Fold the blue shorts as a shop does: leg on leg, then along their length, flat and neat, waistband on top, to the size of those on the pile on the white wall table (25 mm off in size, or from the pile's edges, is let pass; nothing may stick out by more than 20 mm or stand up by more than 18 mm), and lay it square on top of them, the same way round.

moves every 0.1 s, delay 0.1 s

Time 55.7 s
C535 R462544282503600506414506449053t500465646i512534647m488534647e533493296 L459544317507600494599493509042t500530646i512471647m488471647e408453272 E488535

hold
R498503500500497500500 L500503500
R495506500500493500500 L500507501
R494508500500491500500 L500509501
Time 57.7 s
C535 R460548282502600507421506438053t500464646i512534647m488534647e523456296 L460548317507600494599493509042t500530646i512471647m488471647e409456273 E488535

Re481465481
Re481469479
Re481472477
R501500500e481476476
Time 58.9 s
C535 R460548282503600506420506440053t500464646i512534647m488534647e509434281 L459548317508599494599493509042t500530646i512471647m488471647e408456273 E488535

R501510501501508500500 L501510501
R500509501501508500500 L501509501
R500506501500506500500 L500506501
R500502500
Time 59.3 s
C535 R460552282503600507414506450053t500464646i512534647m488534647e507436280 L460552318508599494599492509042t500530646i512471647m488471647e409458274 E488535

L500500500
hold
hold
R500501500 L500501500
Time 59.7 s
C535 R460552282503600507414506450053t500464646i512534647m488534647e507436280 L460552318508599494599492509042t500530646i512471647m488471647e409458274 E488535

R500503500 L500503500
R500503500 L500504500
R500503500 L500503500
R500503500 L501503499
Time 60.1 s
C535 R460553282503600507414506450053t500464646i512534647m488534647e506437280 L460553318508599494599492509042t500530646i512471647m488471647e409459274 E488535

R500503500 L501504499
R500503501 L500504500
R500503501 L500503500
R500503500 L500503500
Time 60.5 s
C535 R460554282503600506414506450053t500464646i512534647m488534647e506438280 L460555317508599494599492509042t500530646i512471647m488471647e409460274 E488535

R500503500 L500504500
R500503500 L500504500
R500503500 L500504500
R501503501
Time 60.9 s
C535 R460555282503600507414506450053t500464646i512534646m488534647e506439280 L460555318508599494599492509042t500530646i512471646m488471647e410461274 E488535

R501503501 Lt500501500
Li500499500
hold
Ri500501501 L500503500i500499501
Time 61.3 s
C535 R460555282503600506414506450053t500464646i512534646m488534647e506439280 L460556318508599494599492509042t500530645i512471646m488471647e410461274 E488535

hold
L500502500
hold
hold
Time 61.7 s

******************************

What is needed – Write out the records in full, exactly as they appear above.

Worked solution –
Fold the blue shorts as a shop does: leg on leg, then along their length, flat and neat, waistband on top, to the size of those on the pile on the white wall table (25 mm off in size, or from the pile's edges, is let pass; nothing may stick out by more than 20 mm or stand up by more than 18 mm), and lay it square on top of them, the same way round.

moves every 0.1 s, delay 0.1 s

Time 55.7 s
C535 R462544282503600506414506449053t500465646i512534647m488534647e533493296 L459544317507600494599493509042t500530646i512471647m488471647e408453272 E488535

hold
R498503500500497500500 L500503500
R495506500500493500500 L500507501
R494508500500491500500 L500509501
Time 57.7 s
C535 R460548282502600507421506438053t500464646i512534647m488534647e523456296 L460548317507600494599493509042t500530646i512471647m488471647e409456273 E488535

Re481465481
Re481469479
Re481472477
R501500500e481476476
Time 58.9 s
C535 R460548282503600506420506440053t500464646i512534647m488534647e509434281 L459548317508599494599493509042t500530646i512471647m488471647e408456273 E488535

R501510501501508500500 L501510501
R500509501501508500500 L501509501
R500506501500506500500 L500506501
R500502500
Time 59.3 s
C535 R460552282503600507414506450053t500464646i512534647m488534647e507436280 L460552318508599494599492509042t500530646i512471647m488471647e409458274 E488535

L500500500
hold
hold
R500501500 L500501500
Time 59.7 s
C535 R460552282503600507414506450053t500464646i512534647m488534647e507436280 L460552318508599494599492509042t500530646i512471647m488471647e409458274 E488535

R500503500 L500503500
R500503500 L500504500
R500503500 L500503500
R500503500 L501503499
Time 60.1 s
C535 R460553282503600507414506450053t500464646i512534647m488534647e506437280 L460553318508599494599492509042t500530646i512471647m488471647e409459274 E488535

R500503500 L501504499
R500503501 L500504500
R500503501 L500503500
R500503500 L500503500
Time 60.5 s
C535 R460554282503600506414506450053t500464646i512534647m488534647e506438280 L460555317508599494599492509042t500530646i512471647m488471647e409460274 E488535

R500503500 L500504500
R500503500 L500504500
R500503500 L500504500
R501503501
Time 60.9 s
C535 R460555282503600507414506450053t500464646i512534646m488534647e506439280 L460555318508599494599492509042t500530646i512471646m488471647e410461274 E488535

R501503501 Lt500501500
Li500499500
hold
Ri500501501 L500503500i500499501
Time 61.3 s
C535 R460555282503600506414506450053t500464646i512534646m488534647e506439280 L460556318508599494599492509042t500530645i512471646m488471647e410461274 E488535

hold
L500502500
hold
hold
Time 61.7 s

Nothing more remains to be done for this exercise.